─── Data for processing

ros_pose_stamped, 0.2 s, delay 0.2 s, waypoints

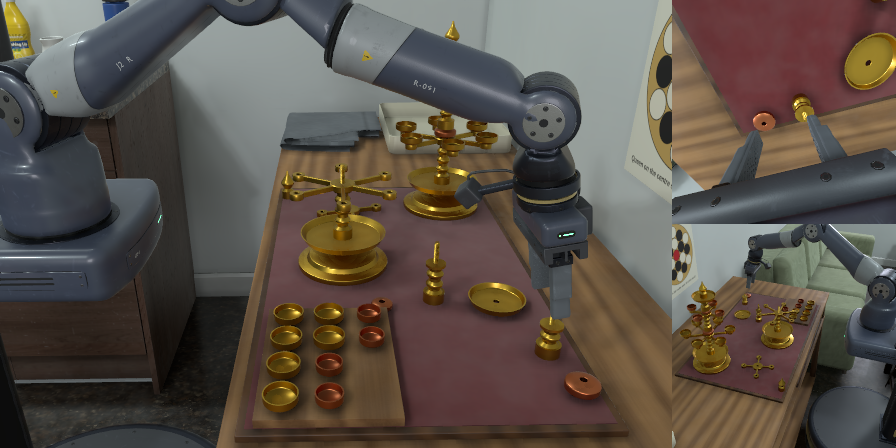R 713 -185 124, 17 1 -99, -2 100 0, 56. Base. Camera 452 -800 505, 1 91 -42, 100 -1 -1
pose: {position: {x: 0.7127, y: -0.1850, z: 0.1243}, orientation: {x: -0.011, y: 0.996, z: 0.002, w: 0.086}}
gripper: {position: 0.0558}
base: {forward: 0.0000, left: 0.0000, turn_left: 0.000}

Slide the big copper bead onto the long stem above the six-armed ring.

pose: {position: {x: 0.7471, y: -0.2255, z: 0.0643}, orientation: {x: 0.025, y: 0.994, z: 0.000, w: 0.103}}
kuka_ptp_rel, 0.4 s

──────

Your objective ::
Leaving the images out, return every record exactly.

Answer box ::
ros_pose_stamped, 0.2 s, delay 0.2 s, waypoints

R 713 -185 124, 17 1 -99, -2 100 0, 56. Base. Camera 452 -800 505, 1 91 -42, 100 -1 -1
pose: {position: {x: 0.7127, y: -0.1850, z: 0.1243}, orientation: {x: -0.011, y: 0.996, z: 0.002, w: 0.086}}
gripper: {position: 0.0558}
base: {forward: 0.0000, left: 0.0000, turn_left: 0.000}

Slide the big copper bead onto the long stem above the six-armed ring.

pose: {position: {x: 0.7471, y: -0.2255, z: 0.0643}, orientation: {x: 0.025, y: 0.994, z: 0.000, w: 0.103}}
kuka_ptp_rel, 0.4 s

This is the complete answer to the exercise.